Tuesday, July 7, 2015

ELIZABETH WEIN'S "BLACK DOVE, WHITE RAVEN:" A SAD LITTLE BOOK REVIEW

    


     I love Elizabeth Wein.  That's why I drove two hours each way to see her at a book signing last year.  I adored ROSE UNDER FIRE and CODE NAME VERITY.  The second I learned that she had a new historical YA novel (Hyperion, March 2015) coming out, I preordered it.  I've read it now, and I wanted so badly to love it and to write a shamelessly glowing review of it, but I can't.  Wein tells a good story - I don't think she could do otherwise if she tried - but I felt distanced from the characters as if I was seeing them through a screen.  And I think that's because Wein herself is more in love with Ethiopia, where the heart of the book is set, than with either of her two main characters.
     The original Black Dove and White Raven of the tale were, respectively, Delia (African-American) and Rhoda from Blue Rock Farm in Pennsylvania (Caucasian), a pair of Jazz Age, fearless, wing-walking, barnstorming young pilots who traveled around the United States in their little biplane, performing in air shows. 

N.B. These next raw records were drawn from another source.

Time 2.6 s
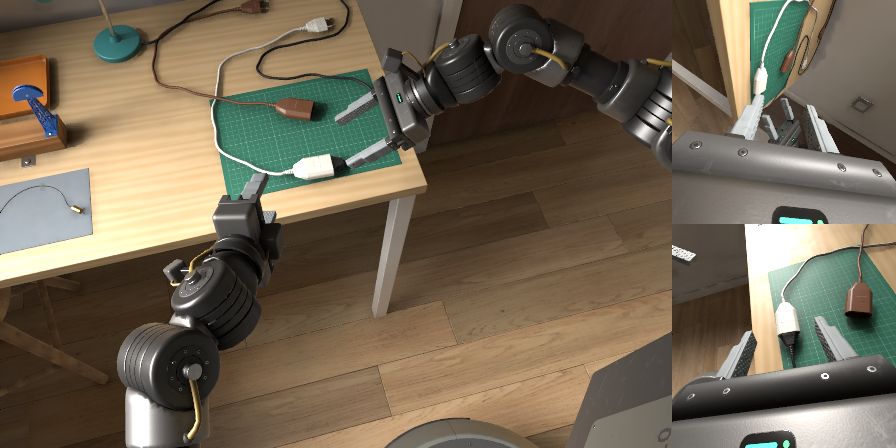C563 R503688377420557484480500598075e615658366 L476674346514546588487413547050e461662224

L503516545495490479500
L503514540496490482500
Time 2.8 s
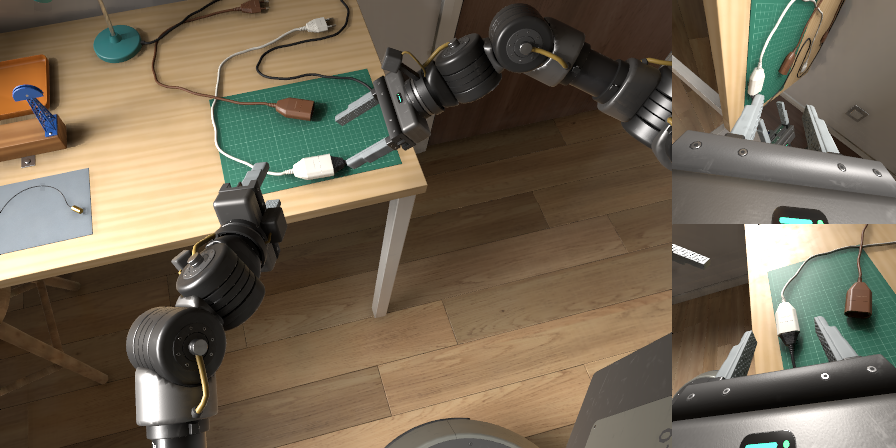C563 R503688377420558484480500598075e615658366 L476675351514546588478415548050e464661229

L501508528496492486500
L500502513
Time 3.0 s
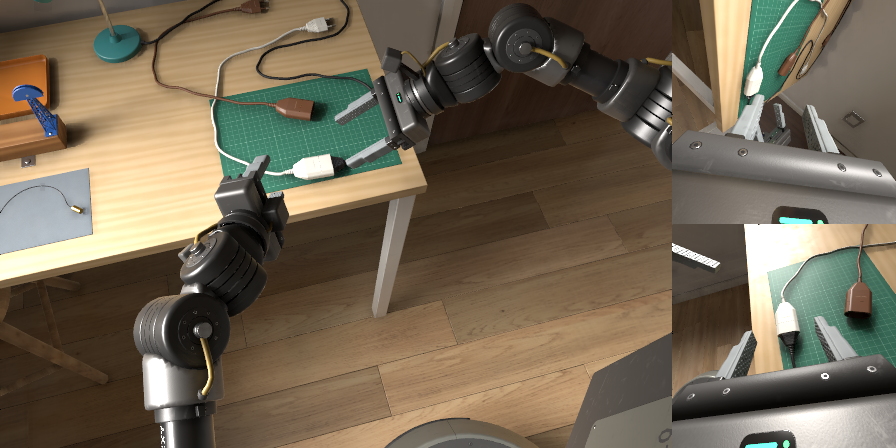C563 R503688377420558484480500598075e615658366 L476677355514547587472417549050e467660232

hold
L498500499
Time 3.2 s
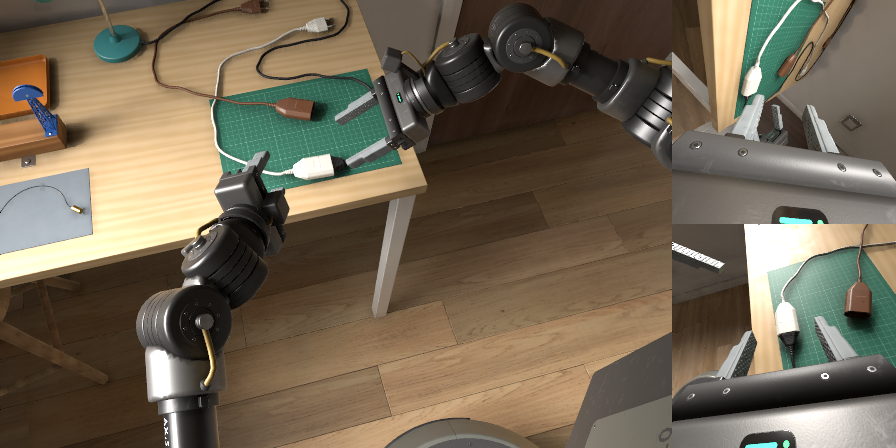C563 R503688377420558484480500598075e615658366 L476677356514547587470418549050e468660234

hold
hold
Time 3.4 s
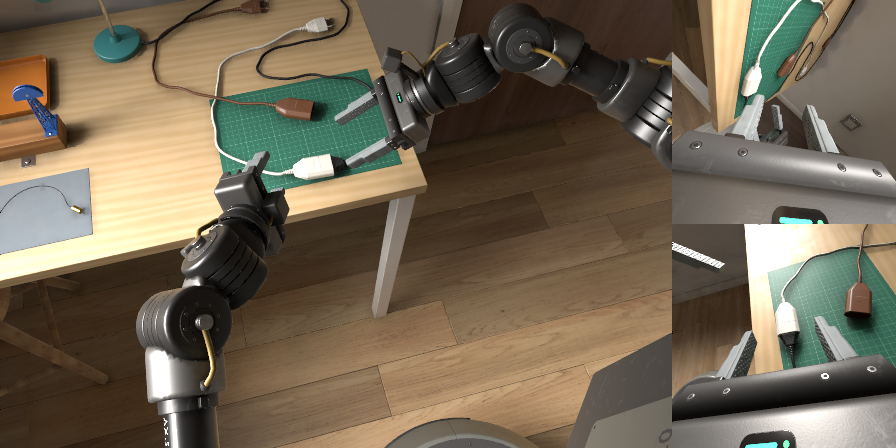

     Oh, and each of these Wonder Women had a baby: Rhoda's daughter Emilia (Em) was eight months older than Delia's son Teodros (Teo), and the two solo women were essentially co-parents of both children.  Life was wonderful and exciting, but the women chafed against the racism they encountered everywhere they went.  Delia proposed a solution: that the four of them move to Ethiopia, the homeland of Teo's conveniently deceased father, a place to which she's never been but which she imagined to be race-blind.  Rhoda soon comes to embrace this dream too, and they begin diligently saving money to prepare for the move.  But then Delia dies in a terrible airplane encounter with a flock of birds, and Rhoda, now somehow the uncontested guardian of Teo as well as Em (the facts get a little hazy here), retreats to her parents' home where the children are cared for by her family members while she suffers a prolonged and extreme period of depression.
     Meanwhile, while Em and Teo's physical needs are being met, they have no one but each other to turn to for emotional support.  Together they develop a fantasy world in which the two of them are now Black Dove and White Raven, encountering comic-book-style adventures and perils from which they always emerge victorious.  Eventually, Rhoda recovers from her grief to the point where she decides to pursue Delia's dream on her own: she pulls up stakes with the two children and moves to Ethiopia.  But unfortunately, there are a lot of things about her newly-adopted country that Rhoda has yet to learn. 
     It's probably safe to assume that 1930's Ethiopia, a.k.a. Abyssinia,  is not a subject about which most modern readers would have an expertise.  But Wein wants us to know everything about the country as it was at that moment in time - its history, climate, geography, culture, political situation - because she so passionately wants her readers to love the place as much as she does.  And the way she solves this problem is via information dumps.  Over and over, people toss into their conversations the kinds of facts that people never toss into conversations, like that Ethiopia was the only African nation never to have been colonized, or that it had just joined the League of Nations, or that a lot of the guns on the street when Teo and Em first arrived in Ethiopia had been picked up at the Battle of Adwa in 1896.  Wein creates elaborate backstories to explain how her characters have come to be who they are, but to me, the stories were too elaborate, and by and large unnecessary.  After I finished reading the book I went back to the beginning and realized that I had no recollection of most of what I had read there.  I didn't care how Rhoda and Delia first met, or how Rhoda met Em's Italian father, Papa Menotti, or how Delia met Teo's father, or how and when Rhoda and Delia had first learned to fly.  I just wanted to find out what happened to Em and Teo, and none of the backstory mattered to me so I forgot it as soon as I read it.  And I'm an adult, and I'm generally fascinated by history, which to me suggests that a teenage reader with a shorter attention span would forget it all even faster.
     It's easy to see from photographs how mesmerizingly beautiful a place Ethiopia is.





     You can't possibly fault Wein for having fallen in love with it after she'd been there.  Em and Teo have a lot of adventures in Ethiopia, some wonderful, some horrifying.  Often their former imaginary identities as White Raven and Black Dove help them to navigate through the worst real-life catastrophes that befall them.  They make a great team, and their devotion to each other is lovely to read about.  But the real, in-your-face star of this show is Ethiopia itself, not Em and Teo, and I kept finding myself wishing that it were the other way around.